Los ingresos por ventas externas de bienes vinculados al carbón descendieron 31,8 %. Fenalcarbón señala que el panorama, explicado por la caída de los precios internacionales y por decisiones tributarias internas, pone en riesgo la sostenibilidad del sector.
El reporte de exportaciones a diciembre de 2025 del Departamento Administrativo Nacional de Estadística (DANE) evidenció una canasta exportadora con mayor participación de productos no minero-energéticos. La disminución en los envíos de combustibles y bienes de las industrias extractivas fue compensada por el crecimiento del sector agropecuario, de alimentos y bebidas, así como por el aporte de las manufacturas, lo que permitió sostener el valor total de las exportaciones del país.
Durante el año pasado, las exportaciones colombianas alcanzaron USD 50.199,9 millones, lo que representó un incremento de 1,3 % frente a 2024. Este resultado estuvo impulsado por el desempeño de los productos agropecuarios, alimentos y bebidas, que registraron un crecimiento anual de 33,2 % y alcanzaron una participación del 30,5 % del total exportado. Las manufacturas, por su parte, avanzaron 4,8 % y concentraron el 22 % de la canasta.
En contraste, los combustibles y productos de las industrias extractivas presentaron una contracción de 17,9 % en el acumulado anual, aunque se mantuvieron como el grupo con mayor peso dentro de las exportaciones, con una participación del 38,2 %.
En este contexto, las exportaciones de productos asociados al carbón disminuyeron 21,2 % en volumen y 31,8 % en valor frente a 2024.
La Federación Nacional de Productores de Carbón (Fenalcarbón) afirmó que el exceso de inventarios a nivel mundial, la reducción de los precios internacionales del carbón y el coque, junto con las medidas tributarias y administrativas adoptadas en Colombia en los últimos tres años, “han deteriorado la competitividad de la industria, con un impacto grave sobre la economía nacional”.

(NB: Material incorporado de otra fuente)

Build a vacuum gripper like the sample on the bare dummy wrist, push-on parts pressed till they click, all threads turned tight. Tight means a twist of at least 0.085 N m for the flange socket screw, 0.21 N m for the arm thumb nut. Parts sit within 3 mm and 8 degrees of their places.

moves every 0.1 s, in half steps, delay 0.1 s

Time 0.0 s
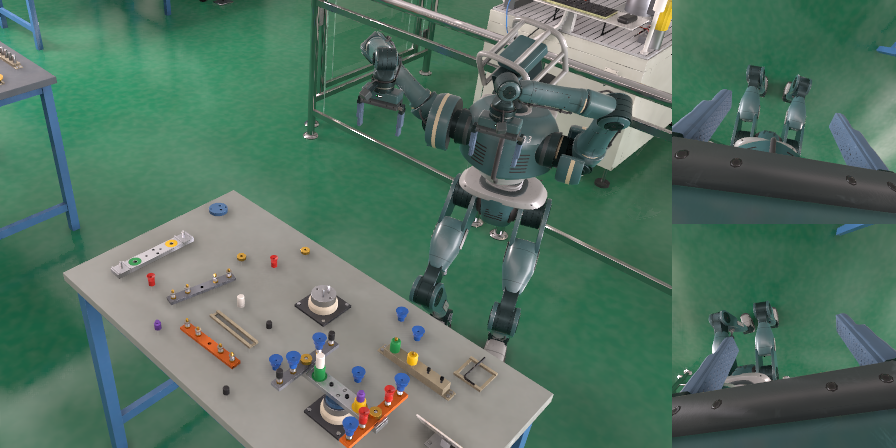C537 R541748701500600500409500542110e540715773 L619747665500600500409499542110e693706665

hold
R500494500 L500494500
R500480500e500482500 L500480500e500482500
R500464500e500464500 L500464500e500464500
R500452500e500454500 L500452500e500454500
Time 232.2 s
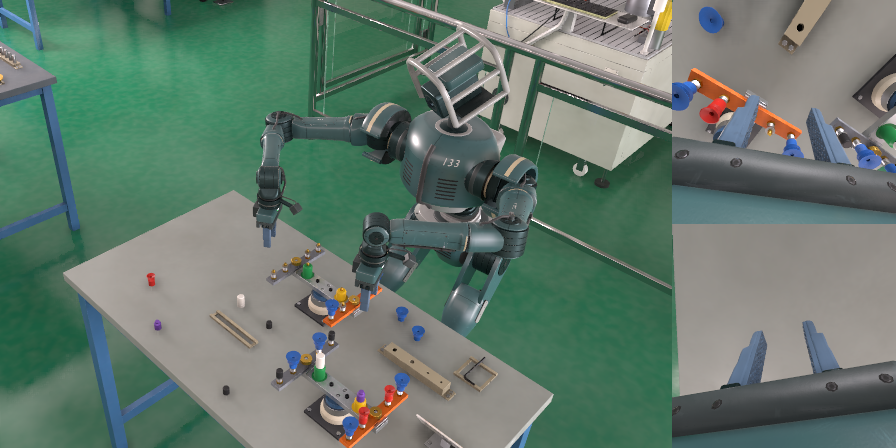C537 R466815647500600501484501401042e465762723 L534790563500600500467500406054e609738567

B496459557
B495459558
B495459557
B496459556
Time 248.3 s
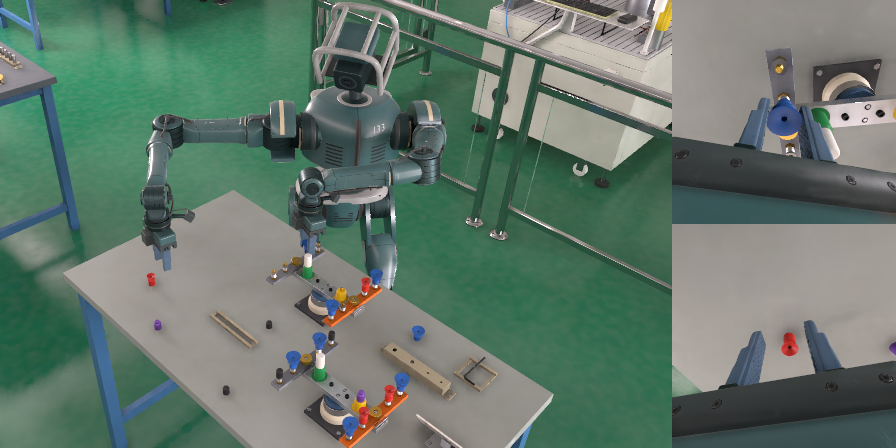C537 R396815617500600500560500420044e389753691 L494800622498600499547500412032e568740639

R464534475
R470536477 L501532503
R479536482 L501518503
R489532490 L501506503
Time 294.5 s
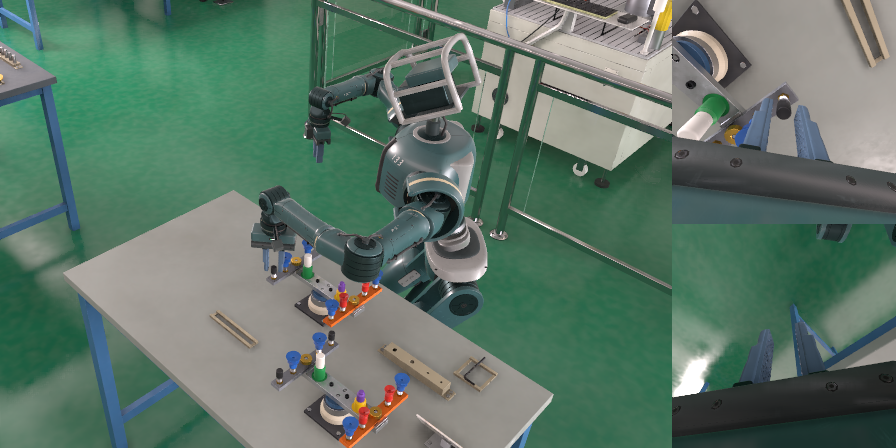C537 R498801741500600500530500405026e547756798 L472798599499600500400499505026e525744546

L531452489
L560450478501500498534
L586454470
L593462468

Según el gremio, en los dos últimos años la producción ha caído 19 %, lo que equivale a cerca de 10 millones de toneladas. Fenalcarbón atribuye este retroceso tanto a la disminución del 20 % en los precios internacionales como a las políticas tributarias y administrativas del gobierno de Gustavo Petro, entre ellas la sobretasa permanente del 10 %, el impuesto adicional del 1 % a las ventas de carbón —que quedó suspendido tras la decisión de la Corte Constitucional de levantar la emergencia económica— y el incremento de la autorretención en la fuente, que afecta el flujo de caja de las empresas.
El gremio también sostiene que la reducción de las exportaciones ha provocado una pérdida significativa de empleos en toda la cadena productiva y una menor demanda de transporte de carga. De acuerdo con Fenalcarbón, estas condiciones han “presionado la inflación logística por la disminución de la carga de compensación desde el interior hacia los puertos” y han implicado una reducción del 29 % en las regalías y contraprestaciones que los municipios y departamentos esperaban recibir en 2025.
“El incremento de costos, muchos de ellos indexados al salario mínimo, sumado a mayores gastos logísticos de transporte y operación, pone en riesgo la viabilidad de cientos de empresas. El carbón significa empleo, estabilidad y desarrollo para miles de familias. Más que celebrar, el país debería preocuparse, porque la caída de las exportaciones representa un golpe social y económico para las regiones productoras”, señaló Carlos Cante, presidente ejecutivo de Fenalcarbón.
Finalmente, el gremio advirtió que esta coyuntura compromete la sostenibilidad de un sector que en 2023 generó 130.000 empleos directos y cerca de 650.000 puestos de trabajo a lo largo de toda la cadena, especialmente en departamentos como Boyacá, Norte de Santander, Santander, Cundinamarca, Antioquia, Córdoba, La Guajira y Cesar.